Sul primo tema si affaccia per prima la considerazione della speranza
in se stessa; e in secondo luogo quella relativa alla sua sede.
Sulla speranza si pongono otto quesiti: 1. Se la speranza sia
una virtù; 2. Se abbia per oggetto la beatitudine eterna; 3. Se
uno, con la virtù della speranza, possa sperare la beatitudine
di un altro; 4. Se si possa sperare lecitamente nell'uomo; 5. Se la
speranza sia una virtù teologale; 6. Come essa sia distinta dalle
altre virtù teologali; 7. Quali siano i suoi rapporti con la fede;
8. Quali i suoi rapporti con la carità.
ARTICOLO
1
Se la speranza sia una virtù
SEMBRA che la speranza non sia una virtù. Infatti:
1.
"Nessuno usa male della virtù", insegna S. Agostino. Invece
c'è chi usa male della speranza: poiché nella passione della speranza,
come nelle altre passioni, c'è il giusto mezzo e ci sono gli
estremi. Perciò la speranza non è una virtù.
2. Nessuna virtù deriva dai meriti: poiché, come dice S. Agostino,
"la virtù Dio la produce in noi senza di noi". Ora, la
speranza, secondo l'espressione del Maestro delle Sentenze,
"deriva
dalla grazia e dai meriti". Dunque la speranza non è una virtù.
3. Come Aristotele insegna,
"la virtù è disposizione di un essere perfetto". Invece la speranza è disposizione di un essere
imperfetto, cioè di uno che non ha ciò che spera. Quindi la speranza non
è una virtù.
IN CONTRARIO: S. Gregorio afferma che le tre figlie di Giobbe
stanno a indicare le tre virtù della fede, della speranza e della
carità. Dunque la speranza è una virtù.
RISPONDO: Secondo il Filosofo,
"in tutti gli esseri è virtù ciò che
rende buono chi la possiede e l'azione che essi compiono". Perciò
dove troviamo un atto umano buono, deve esserci una virtù umana
corrispondente. Ora, in tutte le cose soggette a una regola, o misura,
la bontà si desume dalla loro adeguazione alla regola propria: diciamo, p. es.,
essere buona quella veste che non eccede e
non è al di sotto della giusta misura. Ma gli atti umani, come sopra
si disse, hanno due sorta di misure: la prima, prossima e connaturale, è
la ragione; la seconda, suprema e trascendente, è Dio.

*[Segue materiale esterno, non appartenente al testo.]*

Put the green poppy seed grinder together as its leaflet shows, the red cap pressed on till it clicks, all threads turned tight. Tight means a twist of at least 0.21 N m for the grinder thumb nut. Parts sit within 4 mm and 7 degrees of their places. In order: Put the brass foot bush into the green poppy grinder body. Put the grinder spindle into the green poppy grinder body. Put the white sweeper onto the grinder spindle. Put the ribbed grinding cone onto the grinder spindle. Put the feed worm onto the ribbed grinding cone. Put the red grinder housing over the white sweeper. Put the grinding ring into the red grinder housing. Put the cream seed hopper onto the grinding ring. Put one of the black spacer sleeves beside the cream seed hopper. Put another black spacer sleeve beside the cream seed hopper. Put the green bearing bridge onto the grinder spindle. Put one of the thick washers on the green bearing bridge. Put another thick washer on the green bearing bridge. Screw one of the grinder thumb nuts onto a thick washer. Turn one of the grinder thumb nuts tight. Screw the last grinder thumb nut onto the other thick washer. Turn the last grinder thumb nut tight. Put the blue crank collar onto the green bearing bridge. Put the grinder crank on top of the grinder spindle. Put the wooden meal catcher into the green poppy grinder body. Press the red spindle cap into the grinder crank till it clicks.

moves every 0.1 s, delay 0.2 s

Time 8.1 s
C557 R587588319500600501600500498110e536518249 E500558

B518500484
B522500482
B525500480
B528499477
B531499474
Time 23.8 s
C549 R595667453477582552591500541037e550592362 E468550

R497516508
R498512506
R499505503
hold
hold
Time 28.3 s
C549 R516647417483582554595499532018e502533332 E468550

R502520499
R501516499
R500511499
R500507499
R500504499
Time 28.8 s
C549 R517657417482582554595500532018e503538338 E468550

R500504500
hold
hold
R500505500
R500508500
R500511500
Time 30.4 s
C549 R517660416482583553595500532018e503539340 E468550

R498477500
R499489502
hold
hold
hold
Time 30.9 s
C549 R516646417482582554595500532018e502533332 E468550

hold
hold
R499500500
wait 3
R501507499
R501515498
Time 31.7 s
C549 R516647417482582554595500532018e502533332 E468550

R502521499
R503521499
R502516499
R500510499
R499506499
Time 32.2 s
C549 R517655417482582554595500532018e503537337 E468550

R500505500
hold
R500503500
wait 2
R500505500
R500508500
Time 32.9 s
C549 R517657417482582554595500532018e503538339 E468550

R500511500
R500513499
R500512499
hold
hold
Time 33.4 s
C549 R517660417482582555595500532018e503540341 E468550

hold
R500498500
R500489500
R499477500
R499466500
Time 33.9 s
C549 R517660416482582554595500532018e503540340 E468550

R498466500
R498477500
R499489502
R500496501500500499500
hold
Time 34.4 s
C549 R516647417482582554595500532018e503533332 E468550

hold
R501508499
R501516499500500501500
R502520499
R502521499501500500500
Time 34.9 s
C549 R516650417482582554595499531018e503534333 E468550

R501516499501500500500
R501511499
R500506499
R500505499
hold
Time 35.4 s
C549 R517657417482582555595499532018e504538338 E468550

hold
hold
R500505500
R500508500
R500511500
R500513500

Ecco perché ogni atto umano, che si adegua alla ragione, o a Dio
medesimo, è buono. Ora, l'atto della speranza della quale parliamo
si adegua a Dio. Infatti, come abbiamo detto sopra trattando della
speranza-passione, oggetto della speranza è un bene futuro, arduo
e raggiungibile. E una cosa per noi può essere raggiungibile in
due maniere: primo, direttamente da noi stessi; secondo, per mezzo
di altri, come spiega Aristotele. Ebbene, in quanto speriamo qualche
cosa come raggiungibile da noi mediante l'aiuto di Dio, la
nostra speranza si adegua a Dio stesso, sul cui aiuto essa si fonda.
Perciò è evidente che la speranza è una virtù: portando l'atto
umano ad adeguarsi alla debita misura.
SOLUZIONE DELLE DIFFICOLTÀ: 1. Nelle passioni il giusto mezzo della
virtù viene determinato in base all'adeguazione di esse alla retta
ragione: e in questo si riscontra l'aspetto di virtù. Perciò anche
nella speranza il bene proprio della virtù si ha nel fatto che l'uomo,
sperando, raggiunge la debita misura, cioè Dio. Ecco perché
nessuno nel raggiungere Dio con la speranza può abusare di essa,
come non può abusare di una virtù morale chi si adegua alla ragione: poiché
l'adeguazione stessa è il buon uso della virtù. Tuttavia
la speranza di cui ora parliamo non è una passione, ma un
abito dell'anima, come vedremo.
2. Si dice che la speranza proviene dai meriti nel senso che essi
rientrano tra le cose stesse che si attendono: cioè per il fatto che
uno spera di raggiungere la beatitudine con la grazia e anche con i
meriti. Oppure l'espressione va riferita all'atto della speranza formata.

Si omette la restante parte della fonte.